0

This is map.pool of my asynchronous function composition library, rubico.

You could use it like this; sleepThenDo is a toy function used for testing map.pool

const { map } = require('rubico')

const sleepThenDo = (ms, fn) => x => new Promise(resolve => {
  setTimeout(() => {
    fn(x)
    resolve()
  }, ms)
})

map.pool(2, sleepThenDo(1000, console.log))([1, 2, 3, 4, 5, 6]) /*
*waits a bit*
1
2 
*waits a bit*
3
4
*waits a bit*
5
6
*/

This is the implementation.

const mapPoolIndexedWorker = insert => (size, fn, resolve, reject, x, y, i) => {
  if (i >= x.length) return
  if (reject._called) return
  let point
  try {
    point = fn(x[i])
  } catch (err) {
    reject._called = true
    return reject(err)
  }
  if (isPromise(point)) {
    point.then(res => {
      insert(y, res, i)
      if (i === x.length - 1) {
        resolve(y)
      } else {
        mapPoolIndexedWorker(insert)(size, fn, resolve, reject, x, y, i + size)
      }
    }).catch(err => {
      reject._called = true
      reject(err)
    })
  } else {
    insert(y, point, i)
    if (i === x.length - 1) {
      resolve(y)
    } else {
      mapPoolIndexedWorker(insert)(size, fn, resolve, reject, x, y, i + size)
    }
  }
}

const mapPoolArrayWorker = mapPoolIndexedWorker((y, xi, i) => { y[i] = xi })

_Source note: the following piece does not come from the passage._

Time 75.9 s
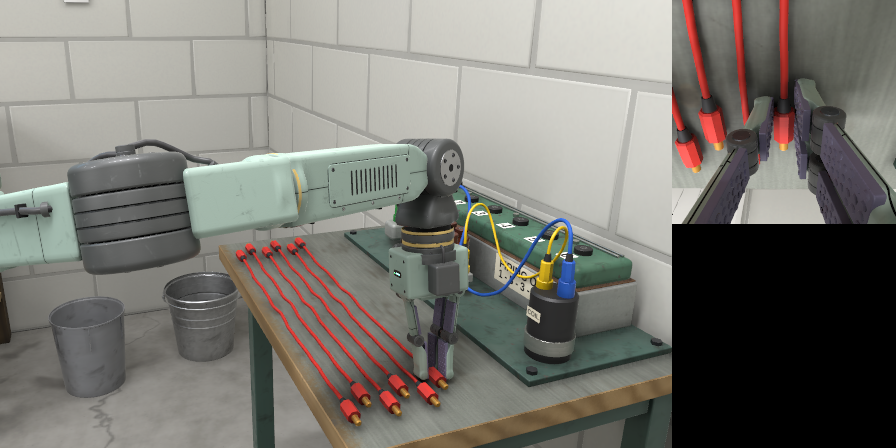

const mapPoolArray = (size, fn, x) => new Promise((resolve, reject) => {
  if (x.length < 1) return resolve([])
  const y = []
  for (let i = 0; i < Math.min(x.length, size); i++) {
    mapPoolArrayWorker(size, fn, resolve, reject, x, y, i, i) // start off the workers
  }
})

mapPoolArray is then called if the data argument is an array.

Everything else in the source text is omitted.